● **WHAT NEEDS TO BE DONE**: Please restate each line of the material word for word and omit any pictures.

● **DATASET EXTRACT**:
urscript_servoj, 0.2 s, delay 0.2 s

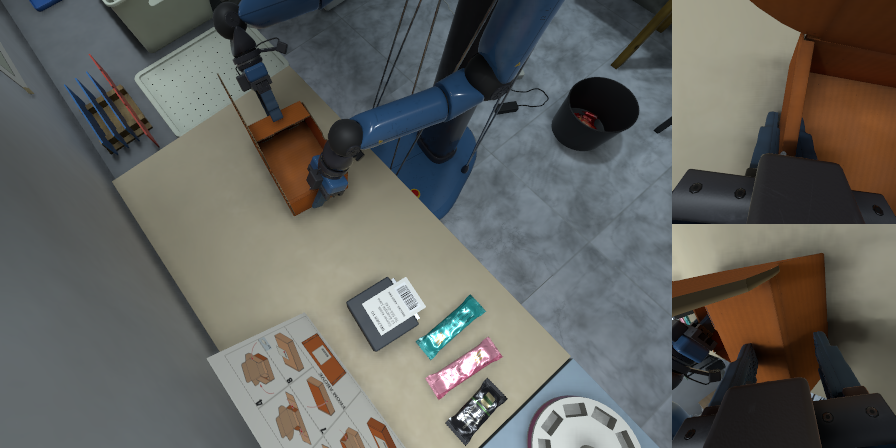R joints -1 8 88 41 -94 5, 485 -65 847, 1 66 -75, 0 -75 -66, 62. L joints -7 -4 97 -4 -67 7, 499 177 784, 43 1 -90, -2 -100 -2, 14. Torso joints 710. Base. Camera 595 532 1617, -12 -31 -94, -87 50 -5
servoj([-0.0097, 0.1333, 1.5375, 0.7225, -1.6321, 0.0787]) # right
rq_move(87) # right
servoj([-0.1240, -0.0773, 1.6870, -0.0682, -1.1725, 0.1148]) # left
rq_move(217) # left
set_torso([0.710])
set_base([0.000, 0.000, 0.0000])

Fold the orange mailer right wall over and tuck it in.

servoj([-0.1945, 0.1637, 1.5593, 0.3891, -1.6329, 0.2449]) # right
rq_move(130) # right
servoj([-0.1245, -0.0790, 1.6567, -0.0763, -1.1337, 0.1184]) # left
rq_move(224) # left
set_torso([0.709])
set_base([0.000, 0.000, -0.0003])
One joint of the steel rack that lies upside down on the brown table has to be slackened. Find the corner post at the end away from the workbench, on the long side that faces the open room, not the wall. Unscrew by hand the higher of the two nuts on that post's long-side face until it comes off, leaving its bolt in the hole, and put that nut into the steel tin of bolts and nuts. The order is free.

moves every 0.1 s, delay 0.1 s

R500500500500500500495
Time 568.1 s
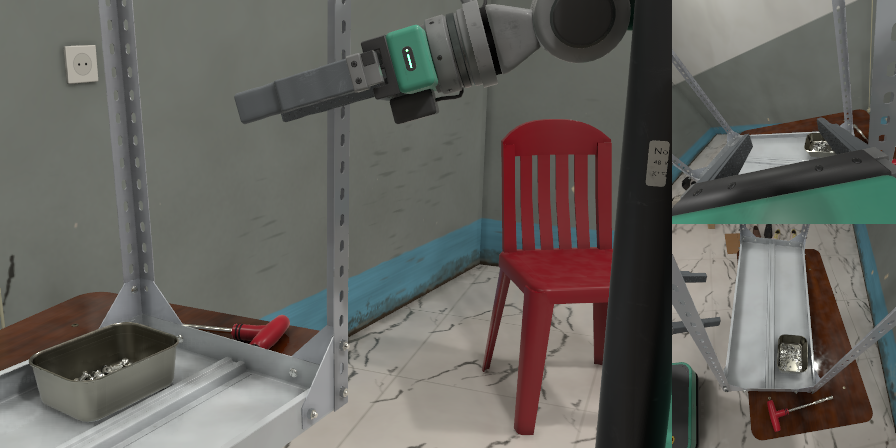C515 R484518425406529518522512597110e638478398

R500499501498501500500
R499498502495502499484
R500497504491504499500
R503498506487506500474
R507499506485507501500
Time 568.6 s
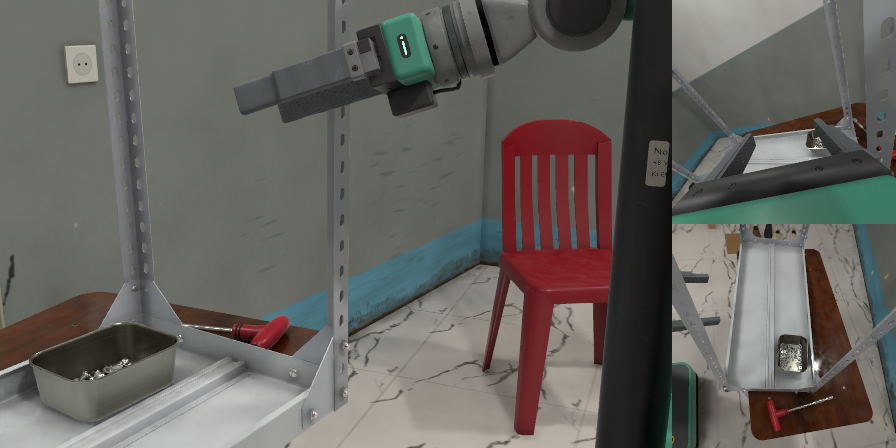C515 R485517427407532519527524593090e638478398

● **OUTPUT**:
urscript_servoj, 0.2 s, delay 0.2 s

R joints -1 8 88 41 -94 5, 485 -65 847, 1 66 -75, 0 -75 -66, 62. L joints -7 -4 97 -4 -67 7, 499 177 784, 43 1 -90, -2 -100 -2, 14. Torso joints 710. Base. Camera 595 532 1617, -12 -31 -94, -87 50 -5
servoj([-0.0097, 0.1333, 1.5375, 0.7225, -1.6321, 0.0787]) # right
rq_move(87) # right
servoj([-0.1240, -0.0773, 1.6870, -0.0682, -1.1725, 0.1148]) # left
rq_move(217) # left
set_torso([0.710])
set_base([0.000, 0.000, 0.0000])

Fold the orange mailer right wall over and tuck it in.

servoj([-0.1945, 0.1637, 1.5593, 0.3891, -1.6329, 0.2449]) # right
rq_move(130) # right
servoj([-0.1245, -0.0790, 1.6567, -0.0763, -1.1337, 0.1184]) # left
rq_move(224) # left
set_torso([0.709])
set_base([0.000, 0.000, -0.0003])
One joint of the steel rack that lies upside down on the brown table has to be slackened. Find the corner post at the end away from the workbench, on the long side that faces the open room, not the wall. Unscrew by hand the higher of the two nuts on that post's long-side face until it comes off, leaving its bolt in the hole, and put that nut into the steel tin of bolts and nuts. The order is free.

moves every 0.1 s, delay 0.1 s

R500500500500500500495
Time 568.1 s
C515 R484518425406529518522512597110e638478398

R500499501498501500500
R499498502495502499484
R500497504491504499500
R503498506487506500474
R507499506485507501500
Time 568.6 s
C515 R485517427407532519527524593090e638478398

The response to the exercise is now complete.